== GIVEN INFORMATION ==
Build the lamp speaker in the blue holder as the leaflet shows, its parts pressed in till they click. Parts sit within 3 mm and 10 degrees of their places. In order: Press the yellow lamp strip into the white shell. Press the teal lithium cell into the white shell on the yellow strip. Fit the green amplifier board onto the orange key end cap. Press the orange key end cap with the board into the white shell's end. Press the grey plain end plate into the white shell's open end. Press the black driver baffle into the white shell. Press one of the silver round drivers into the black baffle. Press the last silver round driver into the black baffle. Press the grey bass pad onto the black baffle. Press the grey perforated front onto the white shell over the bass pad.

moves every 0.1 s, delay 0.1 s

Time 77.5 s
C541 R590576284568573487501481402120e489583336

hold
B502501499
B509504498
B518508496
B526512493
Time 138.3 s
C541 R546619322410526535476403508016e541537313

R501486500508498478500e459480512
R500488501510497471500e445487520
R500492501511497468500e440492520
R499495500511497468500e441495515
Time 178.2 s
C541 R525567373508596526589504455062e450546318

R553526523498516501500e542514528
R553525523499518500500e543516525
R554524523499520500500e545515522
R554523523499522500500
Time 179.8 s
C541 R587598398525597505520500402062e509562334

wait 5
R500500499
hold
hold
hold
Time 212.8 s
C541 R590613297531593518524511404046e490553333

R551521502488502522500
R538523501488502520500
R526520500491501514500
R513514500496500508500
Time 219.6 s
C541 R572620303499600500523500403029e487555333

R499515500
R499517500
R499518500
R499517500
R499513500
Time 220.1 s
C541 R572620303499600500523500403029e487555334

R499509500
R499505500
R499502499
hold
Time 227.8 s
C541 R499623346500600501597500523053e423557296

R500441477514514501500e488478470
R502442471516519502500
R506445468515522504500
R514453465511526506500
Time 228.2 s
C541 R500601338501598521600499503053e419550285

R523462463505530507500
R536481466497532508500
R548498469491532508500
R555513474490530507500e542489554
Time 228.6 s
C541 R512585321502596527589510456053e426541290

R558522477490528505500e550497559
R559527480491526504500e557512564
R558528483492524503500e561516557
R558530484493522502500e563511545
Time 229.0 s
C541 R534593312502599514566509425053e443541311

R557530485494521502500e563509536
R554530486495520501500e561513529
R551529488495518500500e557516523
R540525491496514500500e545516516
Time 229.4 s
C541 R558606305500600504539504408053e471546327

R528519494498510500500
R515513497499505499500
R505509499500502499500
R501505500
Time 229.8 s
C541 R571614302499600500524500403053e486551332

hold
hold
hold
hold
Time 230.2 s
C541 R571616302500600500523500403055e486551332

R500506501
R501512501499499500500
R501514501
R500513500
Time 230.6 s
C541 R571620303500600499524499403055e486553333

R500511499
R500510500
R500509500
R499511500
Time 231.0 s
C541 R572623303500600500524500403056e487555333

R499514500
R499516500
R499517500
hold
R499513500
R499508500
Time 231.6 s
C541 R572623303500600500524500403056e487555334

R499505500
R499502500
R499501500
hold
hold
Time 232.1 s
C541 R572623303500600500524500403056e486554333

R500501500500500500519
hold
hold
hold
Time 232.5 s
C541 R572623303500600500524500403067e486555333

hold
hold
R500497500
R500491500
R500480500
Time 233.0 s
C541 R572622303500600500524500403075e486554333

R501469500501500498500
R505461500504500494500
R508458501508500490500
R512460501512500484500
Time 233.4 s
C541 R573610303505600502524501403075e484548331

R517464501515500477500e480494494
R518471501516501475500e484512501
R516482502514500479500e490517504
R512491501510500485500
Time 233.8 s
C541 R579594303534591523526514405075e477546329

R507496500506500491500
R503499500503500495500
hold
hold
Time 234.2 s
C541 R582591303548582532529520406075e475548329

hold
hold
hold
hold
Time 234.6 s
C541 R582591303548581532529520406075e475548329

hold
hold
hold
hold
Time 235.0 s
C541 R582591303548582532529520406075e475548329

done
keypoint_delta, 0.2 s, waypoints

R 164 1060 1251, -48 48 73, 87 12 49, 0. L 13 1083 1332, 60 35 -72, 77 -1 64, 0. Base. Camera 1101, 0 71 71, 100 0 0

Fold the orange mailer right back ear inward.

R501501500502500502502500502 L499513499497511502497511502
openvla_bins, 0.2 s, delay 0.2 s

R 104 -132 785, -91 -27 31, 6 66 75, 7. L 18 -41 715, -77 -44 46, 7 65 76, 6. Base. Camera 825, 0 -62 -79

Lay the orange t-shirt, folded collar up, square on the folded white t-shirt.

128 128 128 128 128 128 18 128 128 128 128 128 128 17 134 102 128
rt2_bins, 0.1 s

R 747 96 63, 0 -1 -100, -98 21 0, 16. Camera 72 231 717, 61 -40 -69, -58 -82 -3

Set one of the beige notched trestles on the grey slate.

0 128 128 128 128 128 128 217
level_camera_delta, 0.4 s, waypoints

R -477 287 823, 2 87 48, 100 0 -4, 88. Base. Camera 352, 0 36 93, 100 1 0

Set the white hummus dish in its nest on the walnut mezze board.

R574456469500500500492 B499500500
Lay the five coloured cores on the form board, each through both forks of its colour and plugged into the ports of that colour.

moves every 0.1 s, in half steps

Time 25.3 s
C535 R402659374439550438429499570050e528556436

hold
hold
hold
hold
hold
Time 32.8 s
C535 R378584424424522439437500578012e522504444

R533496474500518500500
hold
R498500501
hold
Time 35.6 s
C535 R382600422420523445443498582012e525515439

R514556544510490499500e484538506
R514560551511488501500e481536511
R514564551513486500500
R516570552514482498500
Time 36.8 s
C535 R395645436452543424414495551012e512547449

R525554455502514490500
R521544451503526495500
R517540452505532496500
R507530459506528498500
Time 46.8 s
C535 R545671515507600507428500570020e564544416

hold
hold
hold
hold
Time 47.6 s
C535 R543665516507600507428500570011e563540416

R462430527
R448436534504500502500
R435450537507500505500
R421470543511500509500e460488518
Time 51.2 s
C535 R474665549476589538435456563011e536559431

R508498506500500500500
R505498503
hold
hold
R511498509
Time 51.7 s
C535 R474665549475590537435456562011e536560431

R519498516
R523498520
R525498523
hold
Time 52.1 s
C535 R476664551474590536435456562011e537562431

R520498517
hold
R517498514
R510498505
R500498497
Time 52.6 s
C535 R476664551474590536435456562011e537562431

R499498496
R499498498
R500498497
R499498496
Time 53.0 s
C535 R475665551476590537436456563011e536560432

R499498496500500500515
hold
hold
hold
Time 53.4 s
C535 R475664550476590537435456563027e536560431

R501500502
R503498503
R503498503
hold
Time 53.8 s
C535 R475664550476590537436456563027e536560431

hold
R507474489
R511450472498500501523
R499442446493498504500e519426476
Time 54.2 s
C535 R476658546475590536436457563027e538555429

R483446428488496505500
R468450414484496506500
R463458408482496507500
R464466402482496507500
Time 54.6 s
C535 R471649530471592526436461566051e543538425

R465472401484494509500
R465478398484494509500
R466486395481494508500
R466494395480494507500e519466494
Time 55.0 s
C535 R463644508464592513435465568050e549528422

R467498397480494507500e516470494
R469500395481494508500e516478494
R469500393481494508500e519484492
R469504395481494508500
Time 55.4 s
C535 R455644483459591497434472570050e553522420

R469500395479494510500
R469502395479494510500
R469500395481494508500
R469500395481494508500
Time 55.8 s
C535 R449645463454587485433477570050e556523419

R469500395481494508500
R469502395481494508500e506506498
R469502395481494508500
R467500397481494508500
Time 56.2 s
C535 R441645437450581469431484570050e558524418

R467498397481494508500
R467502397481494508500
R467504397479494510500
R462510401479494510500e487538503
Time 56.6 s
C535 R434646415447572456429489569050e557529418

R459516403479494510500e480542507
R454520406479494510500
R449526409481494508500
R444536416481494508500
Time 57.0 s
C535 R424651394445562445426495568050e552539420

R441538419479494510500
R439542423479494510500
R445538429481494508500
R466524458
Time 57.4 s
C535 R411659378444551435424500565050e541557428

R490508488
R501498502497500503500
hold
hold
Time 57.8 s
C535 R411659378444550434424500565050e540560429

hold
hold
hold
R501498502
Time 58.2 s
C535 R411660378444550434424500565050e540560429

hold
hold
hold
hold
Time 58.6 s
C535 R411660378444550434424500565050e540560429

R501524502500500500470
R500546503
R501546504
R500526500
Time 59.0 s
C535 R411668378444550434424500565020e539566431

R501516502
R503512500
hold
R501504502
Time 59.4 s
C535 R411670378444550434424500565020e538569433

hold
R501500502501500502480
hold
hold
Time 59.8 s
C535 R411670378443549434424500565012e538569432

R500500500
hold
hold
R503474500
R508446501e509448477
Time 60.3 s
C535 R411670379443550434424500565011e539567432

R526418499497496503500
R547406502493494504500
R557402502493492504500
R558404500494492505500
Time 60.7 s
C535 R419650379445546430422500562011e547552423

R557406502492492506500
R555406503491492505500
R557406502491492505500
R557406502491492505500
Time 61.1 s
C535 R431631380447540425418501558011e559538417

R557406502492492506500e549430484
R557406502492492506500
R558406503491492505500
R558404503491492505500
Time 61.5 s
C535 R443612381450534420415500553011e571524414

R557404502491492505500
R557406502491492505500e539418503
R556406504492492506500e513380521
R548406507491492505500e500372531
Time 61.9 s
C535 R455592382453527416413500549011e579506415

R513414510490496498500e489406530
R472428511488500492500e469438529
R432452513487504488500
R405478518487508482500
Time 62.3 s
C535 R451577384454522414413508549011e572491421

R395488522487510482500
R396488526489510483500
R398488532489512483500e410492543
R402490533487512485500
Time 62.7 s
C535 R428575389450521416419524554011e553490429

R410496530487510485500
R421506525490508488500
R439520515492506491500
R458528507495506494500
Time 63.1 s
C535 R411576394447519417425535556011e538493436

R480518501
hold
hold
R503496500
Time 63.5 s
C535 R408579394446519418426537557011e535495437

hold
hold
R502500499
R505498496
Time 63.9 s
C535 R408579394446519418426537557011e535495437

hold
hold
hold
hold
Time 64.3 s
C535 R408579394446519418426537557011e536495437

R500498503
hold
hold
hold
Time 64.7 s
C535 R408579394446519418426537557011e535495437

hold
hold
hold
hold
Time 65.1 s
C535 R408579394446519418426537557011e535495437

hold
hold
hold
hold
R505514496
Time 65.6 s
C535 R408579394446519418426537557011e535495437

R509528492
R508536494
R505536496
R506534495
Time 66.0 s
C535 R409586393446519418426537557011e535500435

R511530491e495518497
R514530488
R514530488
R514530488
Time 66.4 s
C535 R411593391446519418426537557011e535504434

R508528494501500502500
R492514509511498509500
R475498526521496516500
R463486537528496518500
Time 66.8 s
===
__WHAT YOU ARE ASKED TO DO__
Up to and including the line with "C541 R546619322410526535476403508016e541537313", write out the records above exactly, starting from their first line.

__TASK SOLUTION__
Build the lamp speaker in the blue holder as the leaflet shows, its parts pressed in till they click. Parts sit within 3 mm and 10 degrees of their places. In order: Press the yellow lamp strip into the white shell. Press the teal lithium cell into the white shell on the yellow strip. Fit the green amplifier board onto the orange key end cap. Press the orange key end cap with the board into the white shell's end. Press the grey plain end plate into the white shell's open end. Press the black driver baffle into the white shell. Press one of the silver round drivers into the black baffle. Press the last silver round driver into the black baffle. Press the grey bass pad onto the black baffle. Press the grey perforated front onto the white shell over the bass pad.

moves every 0.1 s, delay 0.1 s

Time 77.5 s
C541 R590576284568573487501481402120e489583336

hold
B502501499
B509504498
B518508496
B526512493
Time 138.3 s
C541 R546619322410526535476403508016e541537313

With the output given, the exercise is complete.